I programmed the algorithm by my own and after several hundreds of steps the basis becomes singular.
Does this might be occur due to a rounding error somewhere and is there any standard behavior how to get around this?
Normally a singular matrix means that the problem is infeasible, right?
In my problem I'm 100% sure that it is feasible.
So the main question is: Is it "normal" that a basis might be singular due to rounding errors? And also how can I solve this?
You are correct that the basis matrix should never be singular.
Yes, rounding error could account for this.
There are three things that might help avoid it (two algorithmic, one related to the model being solved). First, never invert the basis matrix. It's both slow and (I think) more vulnerable than other methods to rounding problems. Use some kind of matrix factorization (LU, SVD, ...). I don't write solvers, so I can't recommend a specific one over the others.
Typically the factorization is updated incrementally with each pivot, rather than refactoring the basis matrix each time. So the second suggestion is to periodically refactor the basis matrix, to flush out accumulated rounding errors.
The third (model related) suggestion is to avoid having both very large magnitude and very small magnitude constraint coefficients. Once the ratio of the largest to the smallest (nonzero) coefficient gets up around 10^14 (give or take), you're begging for rounding problems.

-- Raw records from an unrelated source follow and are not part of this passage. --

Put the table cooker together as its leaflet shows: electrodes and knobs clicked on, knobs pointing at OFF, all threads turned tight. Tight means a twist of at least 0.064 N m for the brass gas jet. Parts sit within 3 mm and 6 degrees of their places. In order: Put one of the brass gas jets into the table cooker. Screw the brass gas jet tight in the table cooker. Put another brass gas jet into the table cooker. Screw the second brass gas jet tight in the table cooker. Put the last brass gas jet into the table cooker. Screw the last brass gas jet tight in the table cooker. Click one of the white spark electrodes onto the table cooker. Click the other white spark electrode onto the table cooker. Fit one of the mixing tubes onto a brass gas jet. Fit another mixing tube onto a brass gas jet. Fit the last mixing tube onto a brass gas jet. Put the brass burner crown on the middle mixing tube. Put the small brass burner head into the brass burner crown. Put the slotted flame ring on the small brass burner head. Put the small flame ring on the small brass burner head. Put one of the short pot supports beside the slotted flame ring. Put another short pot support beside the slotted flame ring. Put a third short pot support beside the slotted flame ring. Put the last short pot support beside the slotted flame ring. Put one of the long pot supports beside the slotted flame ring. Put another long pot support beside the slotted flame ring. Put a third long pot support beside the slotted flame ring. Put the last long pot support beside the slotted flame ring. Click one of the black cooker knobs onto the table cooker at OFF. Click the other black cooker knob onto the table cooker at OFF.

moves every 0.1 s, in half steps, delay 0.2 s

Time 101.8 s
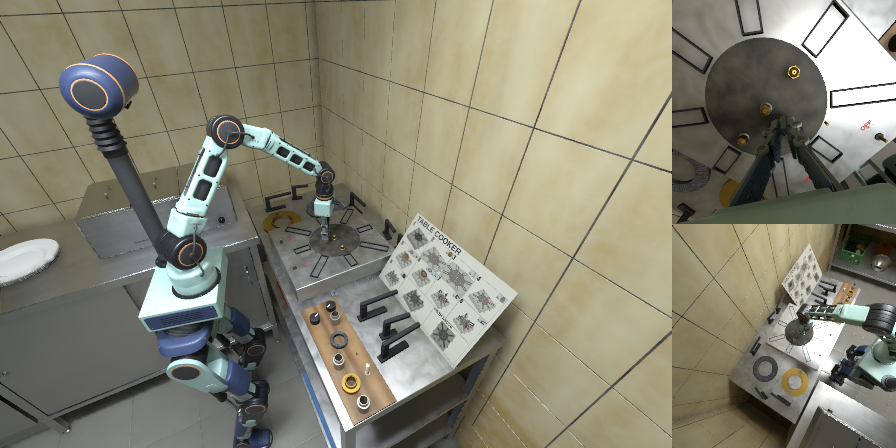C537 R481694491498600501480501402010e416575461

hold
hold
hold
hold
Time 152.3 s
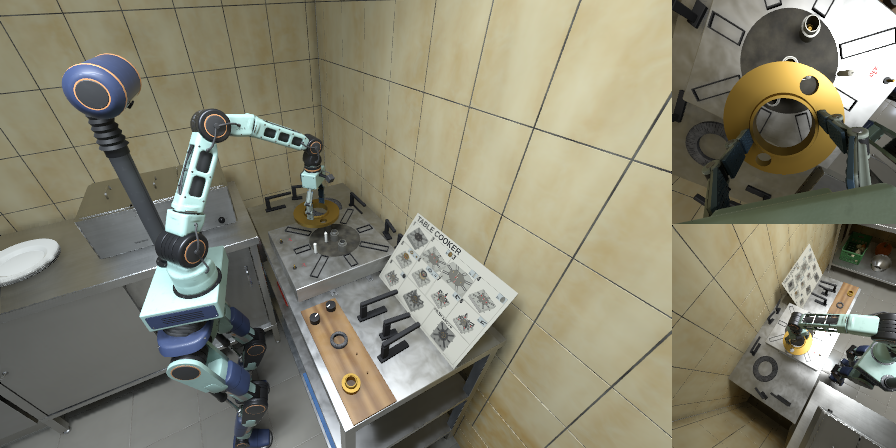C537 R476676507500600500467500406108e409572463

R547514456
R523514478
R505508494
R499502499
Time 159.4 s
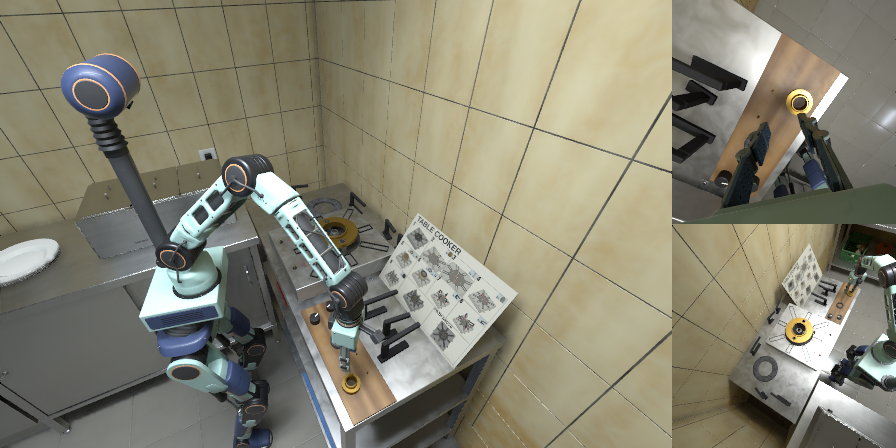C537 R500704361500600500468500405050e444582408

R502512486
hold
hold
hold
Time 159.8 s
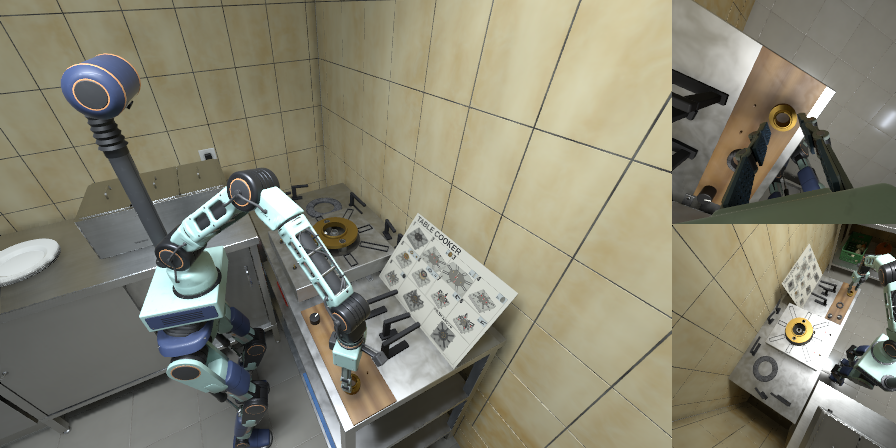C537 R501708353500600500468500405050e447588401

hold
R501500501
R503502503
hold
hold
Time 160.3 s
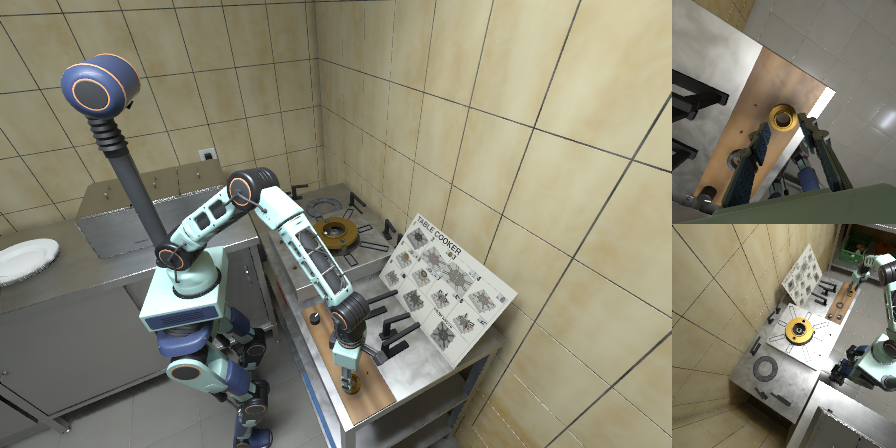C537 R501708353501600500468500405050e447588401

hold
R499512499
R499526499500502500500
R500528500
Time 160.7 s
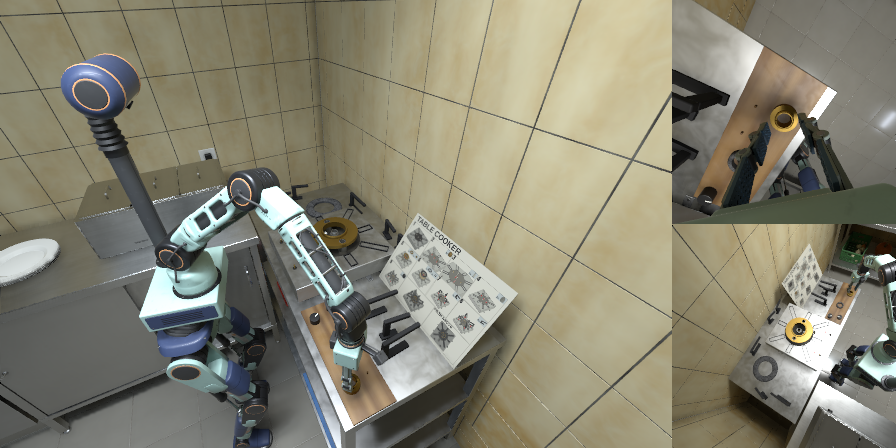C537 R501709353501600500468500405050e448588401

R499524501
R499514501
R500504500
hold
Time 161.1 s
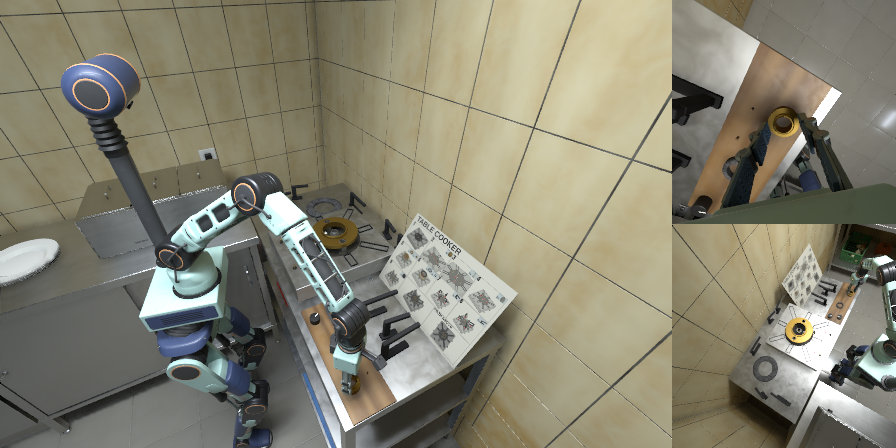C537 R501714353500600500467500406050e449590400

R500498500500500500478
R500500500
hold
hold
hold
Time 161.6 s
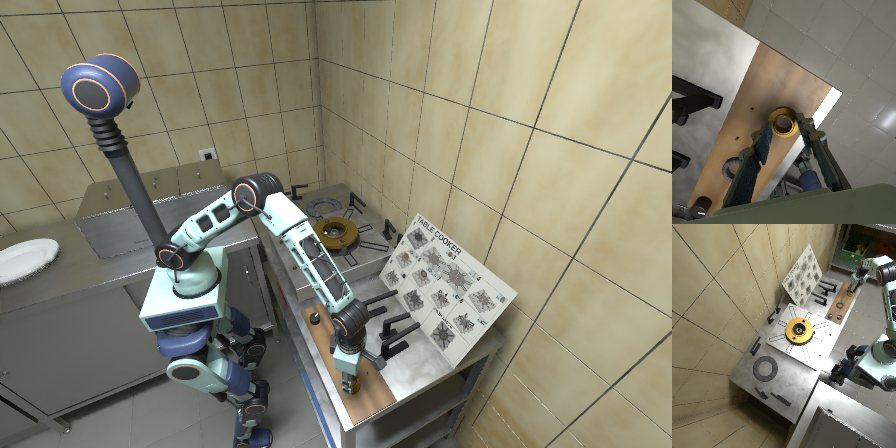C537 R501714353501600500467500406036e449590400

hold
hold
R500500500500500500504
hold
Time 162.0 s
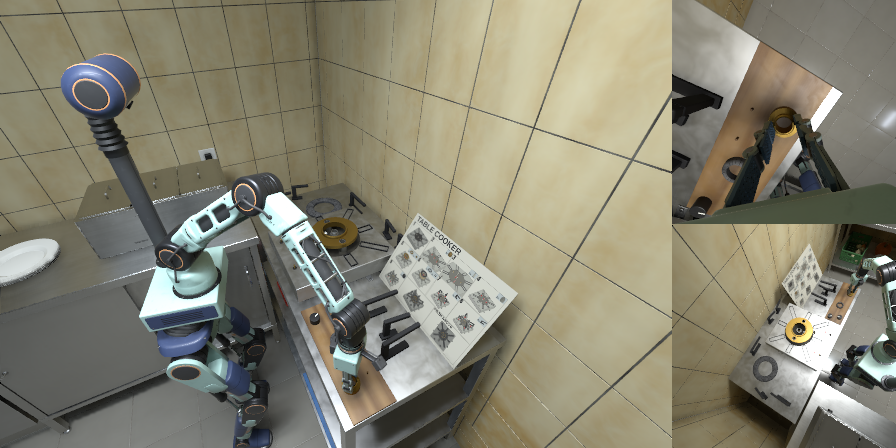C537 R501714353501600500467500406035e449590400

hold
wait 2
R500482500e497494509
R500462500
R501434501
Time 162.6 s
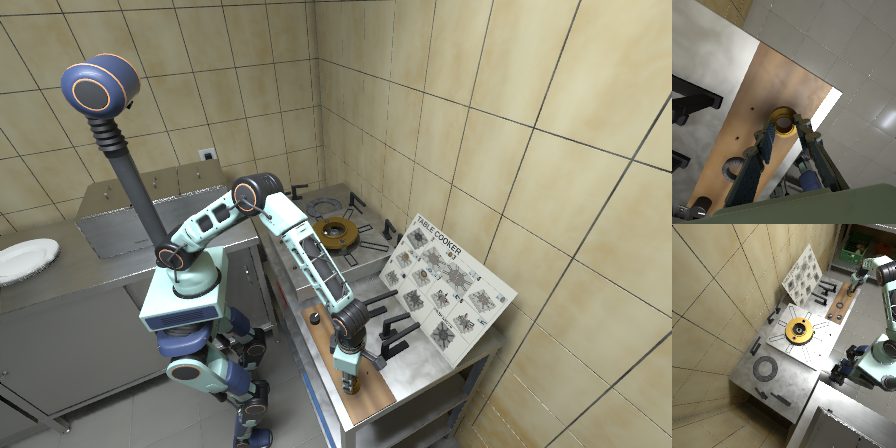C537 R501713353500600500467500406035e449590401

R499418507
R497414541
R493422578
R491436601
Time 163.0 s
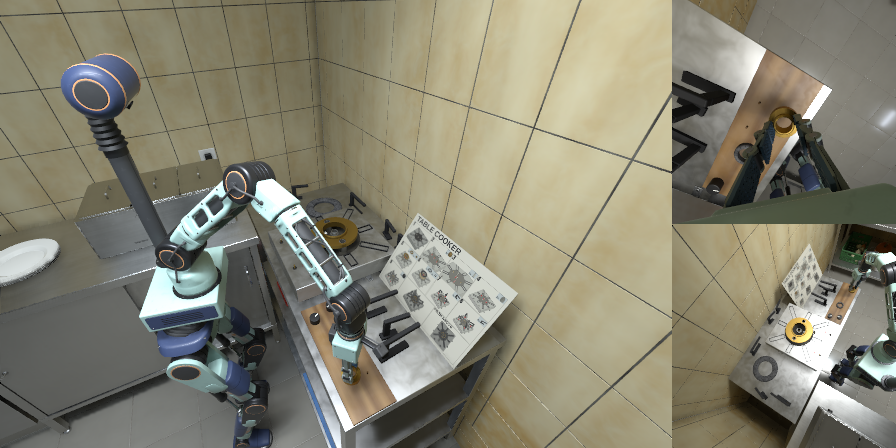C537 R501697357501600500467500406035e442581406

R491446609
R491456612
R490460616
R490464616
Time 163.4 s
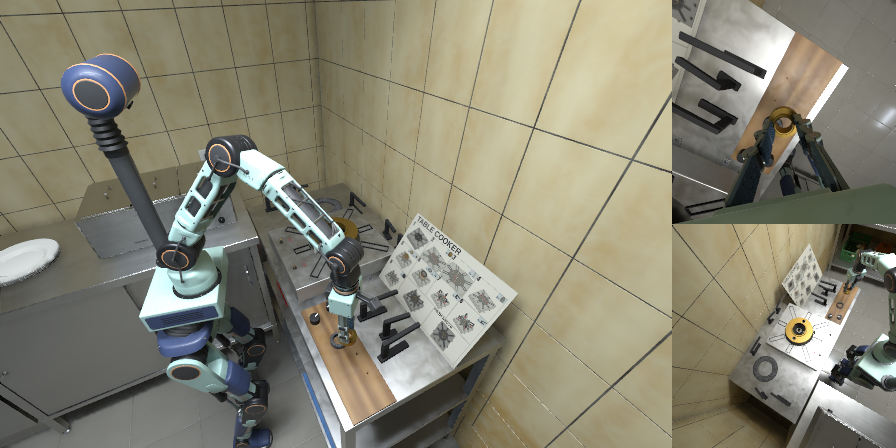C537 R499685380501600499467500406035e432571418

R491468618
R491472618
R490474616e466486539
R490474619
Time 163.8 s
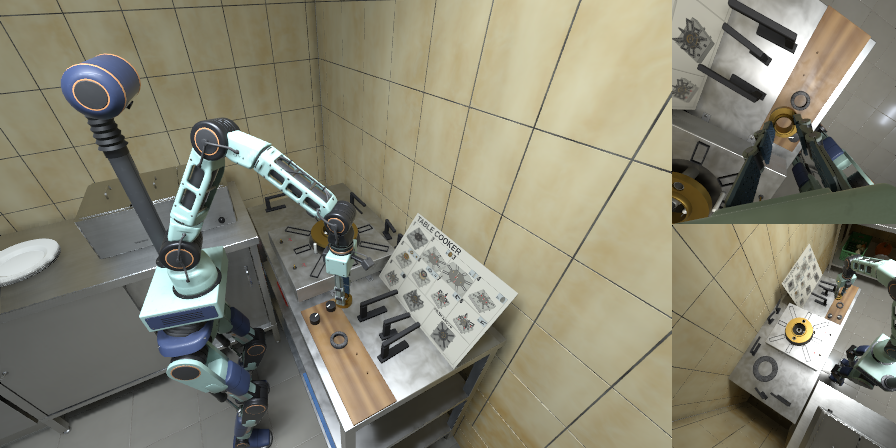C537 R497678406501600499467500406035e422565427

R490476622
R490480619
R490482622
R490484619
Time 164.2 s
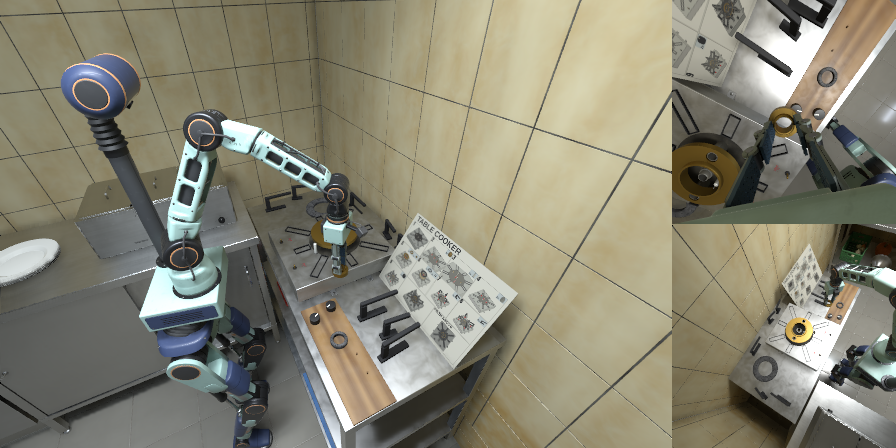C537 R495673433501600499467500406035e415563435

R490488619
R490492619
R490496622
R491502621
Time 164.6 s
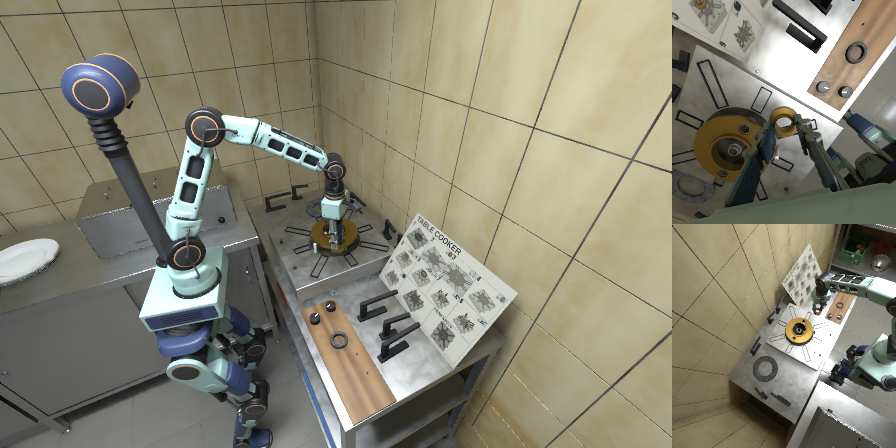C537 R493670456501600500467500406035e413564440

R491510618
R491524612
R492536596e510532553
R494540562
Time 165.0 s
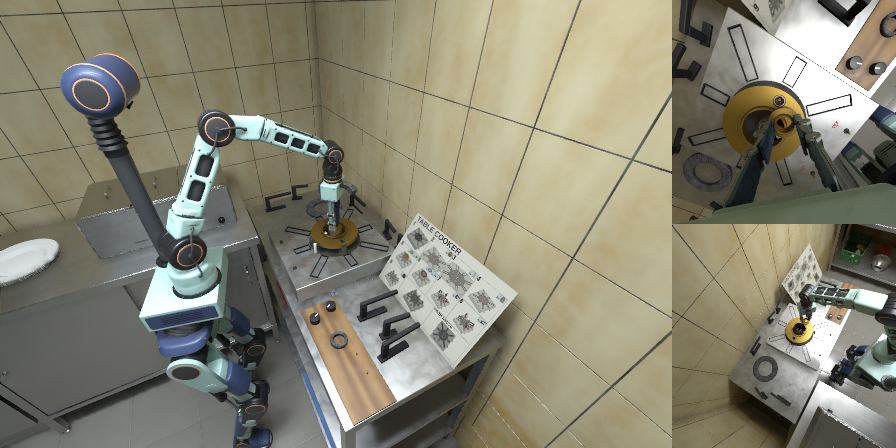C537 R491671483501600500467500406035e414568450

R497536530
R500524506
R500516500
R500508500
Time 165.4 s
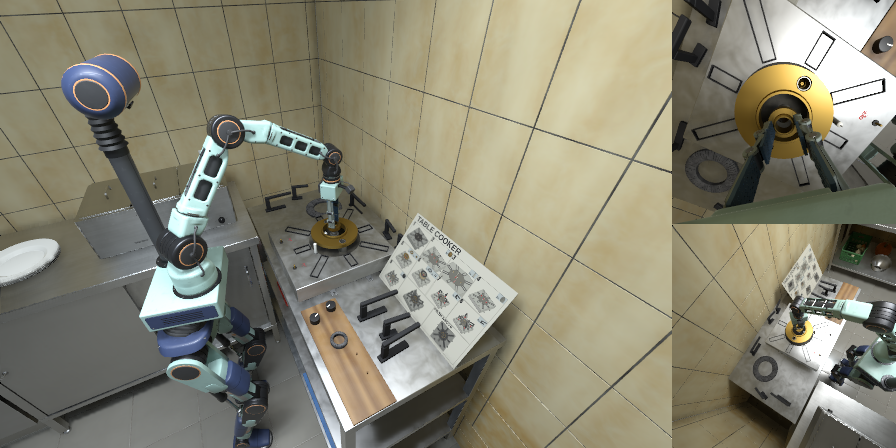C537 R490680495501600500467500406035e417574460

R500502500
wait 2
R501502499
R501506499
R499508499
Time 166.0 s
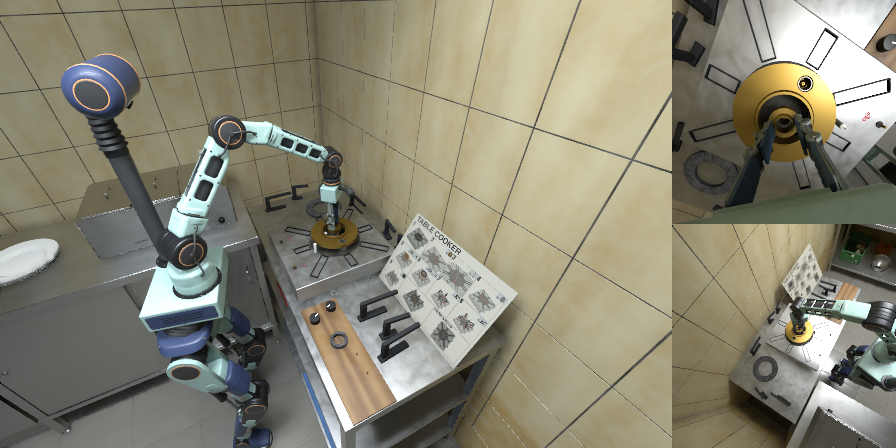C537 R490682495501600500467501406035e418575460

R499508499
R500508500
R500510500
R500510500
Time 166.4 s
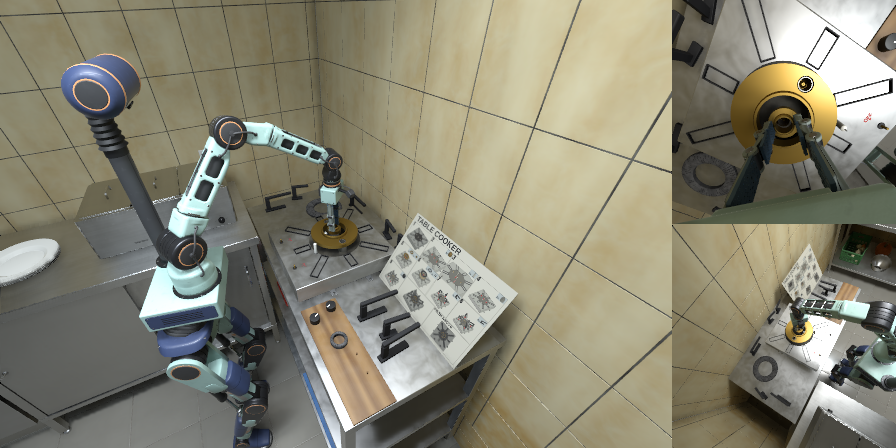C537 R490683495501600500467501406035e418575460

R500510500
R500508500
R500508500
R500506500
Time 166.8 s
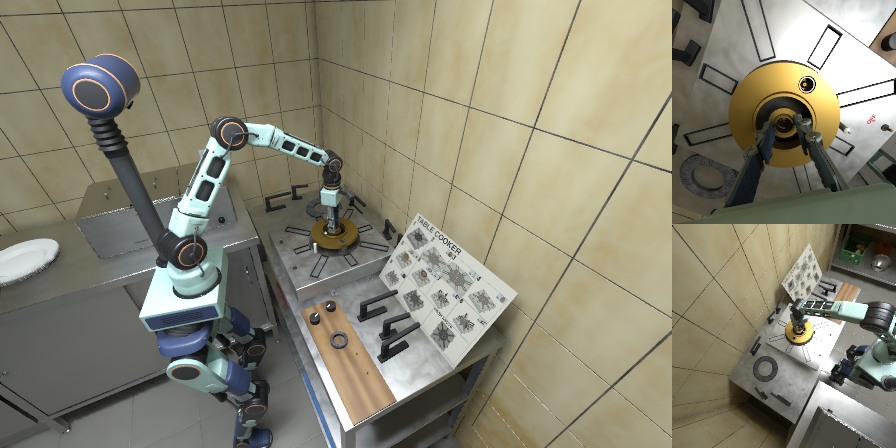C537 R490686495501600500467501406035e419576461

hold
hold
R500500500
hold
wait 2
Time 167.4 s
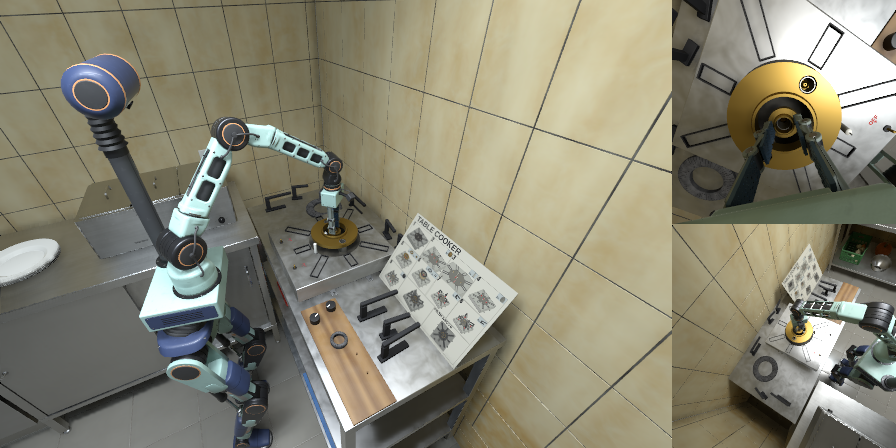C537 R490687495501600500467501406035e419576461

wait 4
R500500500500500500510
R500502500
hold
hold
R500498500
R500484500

Note: If you programmed it the way it's taught in introductory books (pivoting via Gaussian elimination), and you want to stick with that, then at least adopt a version of refactoring. Every so often, go back to the original tableau and pivot on the columns of the current basis matrix (ignoring the reduced costs), to get back to the current basis. That will shake out some decimal dust.
No, a singular basis matrix does not mean the problem is infeasible: it means you don't have a valid basis.